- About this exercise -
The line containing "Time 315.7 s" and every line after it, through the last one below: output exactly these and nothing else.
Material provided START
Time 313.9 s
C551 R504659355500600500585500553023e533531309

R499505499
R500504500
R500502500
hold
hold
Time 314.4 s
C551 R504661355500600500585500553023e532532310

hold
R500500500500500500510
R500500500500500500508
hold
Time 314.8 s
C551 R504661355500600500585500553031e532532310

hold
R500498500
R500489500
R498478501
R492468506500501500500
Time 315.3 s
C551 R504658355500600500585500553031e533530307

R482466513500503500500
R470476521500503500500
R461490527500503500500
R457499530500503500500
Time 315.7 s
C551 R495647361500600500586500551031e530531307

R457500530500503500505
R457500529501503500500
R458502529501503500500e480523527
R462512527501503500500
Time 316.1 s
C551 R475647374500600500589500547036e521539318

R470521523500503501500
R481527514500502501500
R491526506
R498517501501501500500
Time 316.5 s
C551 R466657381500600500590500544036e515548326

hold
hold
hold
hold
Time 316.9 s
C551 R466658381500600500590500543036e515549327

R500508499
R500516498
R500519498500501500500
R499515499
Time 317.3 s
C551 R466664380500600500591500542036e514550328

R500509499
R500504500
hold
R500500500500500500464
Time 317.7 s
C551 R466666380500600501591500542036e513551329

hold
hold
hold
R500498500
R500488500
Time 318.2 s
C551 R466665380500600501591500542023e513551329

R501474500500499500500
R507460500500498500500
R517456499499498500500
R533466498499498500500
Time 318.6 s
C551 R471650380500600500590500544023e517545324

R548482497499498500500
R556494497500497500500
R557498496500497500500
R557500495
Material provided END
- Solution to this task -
Time 315.7 s
C551 R495647361500600500586500551031e530531307

R457500530500503500505
R457500529501503500500
R458502529501503500500e480523527
R462512527501503500500
Time 316.1 s
C551 R475647374500600500589500547036e521539318

R470521523500503501500
R481527514500502501500
R491526506
R498517501501501500500
Time 316.5 s
C551 R466657381500600500590500544036e515548326

hold
hold
hold
hold
Time 316.9 s
C551 R466658381500600500590500543036e515549327

R500508499
R500516498
R500519498500501500500
R499515499
Time 317.3 s
C551 R466664380500600500591500542036e514550328

R500509499
R500504500
hold
R500500500500500500464
Time 317.7 s
C551 R466666380500600501591500542036e513551329

hold
hold
hold
R500498500
R500488500
Time 318.2 s
C551 R466665380500600501591500542023e513551329

R501474500500499500500
R507460500500498500500
R517456499499498500500
R533466498499498500500
Time 318.6 s
C551 R471650380500600500590500544023e517545324

R548482497499498500500
R556494497500497500500
R557498496500497500500
R557500495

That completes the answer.